Bapak/Ibu hadiran yang berbahagia
Majene: dari kota pelabuhan menjadi ibukota Mandar
Sebelum menjadi ibukota Afdeling Mandar, Majene merupakan pelabuhan penting, bersama dengan Pamboang, sebagai pusat jaringan maritim Mandar di Selat Makassar.

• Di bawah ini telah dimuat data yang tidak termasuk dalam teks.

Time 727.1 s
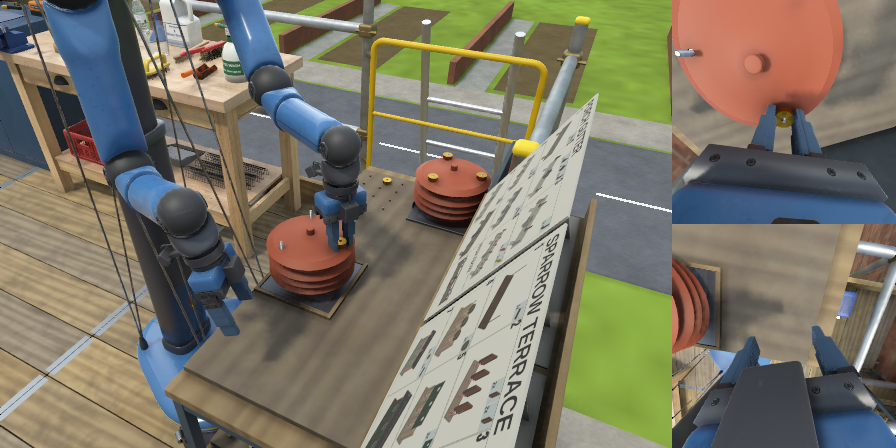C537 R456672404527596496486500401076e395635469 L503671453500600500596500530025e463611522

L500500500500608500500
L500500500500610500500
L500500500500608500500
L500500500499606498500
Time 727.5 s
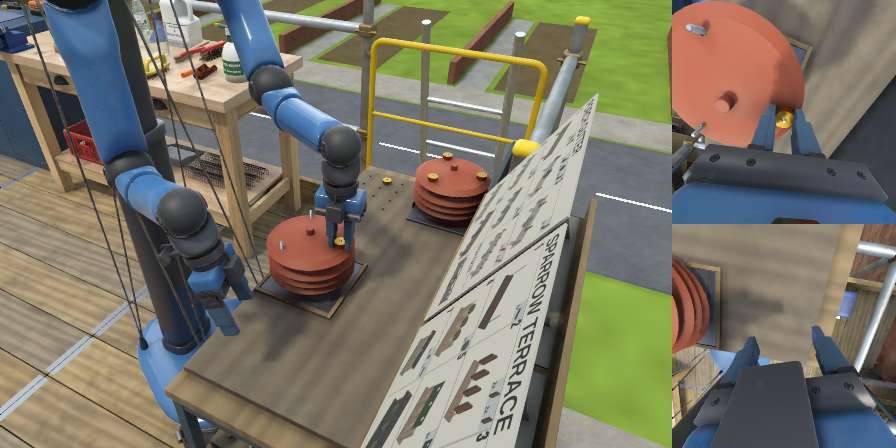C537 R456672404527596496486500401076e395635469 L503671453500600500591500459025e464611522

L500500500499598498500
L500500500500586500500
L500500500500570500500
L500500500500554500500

Ketika perusahaan dagang Belanda mengoperasikan kapal niaganya, Koninklijke Paketvaart Maatschappij (KPM), pada tahun 1891, Majene termasuk jaringan pelayaran pesisir barat Sulawesi antara Teluk Palu – Parepare – Makassar dengan titik berangkat dan kembali di Surabaya. Pada 1910-an, ketika jalur KPM dibuat lebih pendek, Majene termasuk dalam trayek pantai barat Sulawesi.

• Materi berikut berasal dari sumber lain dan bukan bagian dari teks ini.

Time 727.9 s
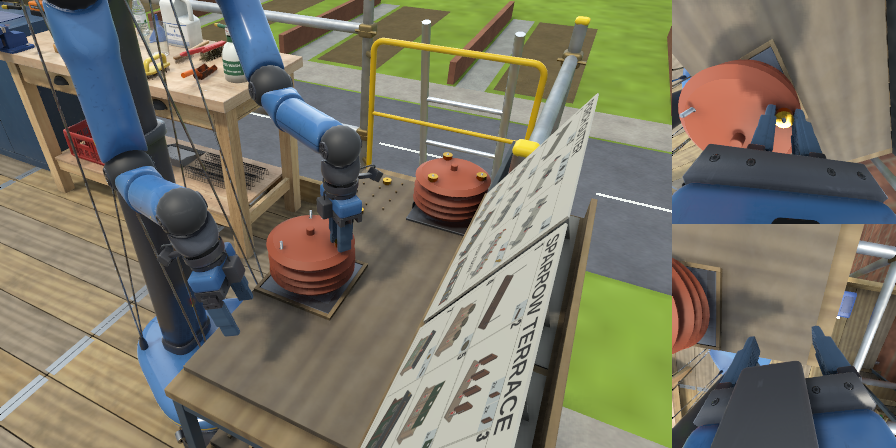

Secara administratif, sebelum tahun 1909, Majene dan Parepare merupakan satu afdeling di Keresidenan Sulawesi dan Daerah Bawahannya. Sesuai Keputusan Pemerintah Hindia Belanda No.17 tahun 1909 tanggal 5 Juli Majene ditetapkan sebagai Ibukota Afdeling Mandar. Wilayahnya terdiri atas dua onderafdeling yaitu: (1) Majene meliputi lanskap Binuang, Balanipa, Banggae, Pamboang, dan Sendana yang dipimpin langsung oleh Kepala Afdeling; (2) onderafdeling Mamuju dipimpin seorang Penguasa Sipil Perwira (Civiel Gezaghebber), wilayahnya mencakup lanskap Mamuju dan Tapalang.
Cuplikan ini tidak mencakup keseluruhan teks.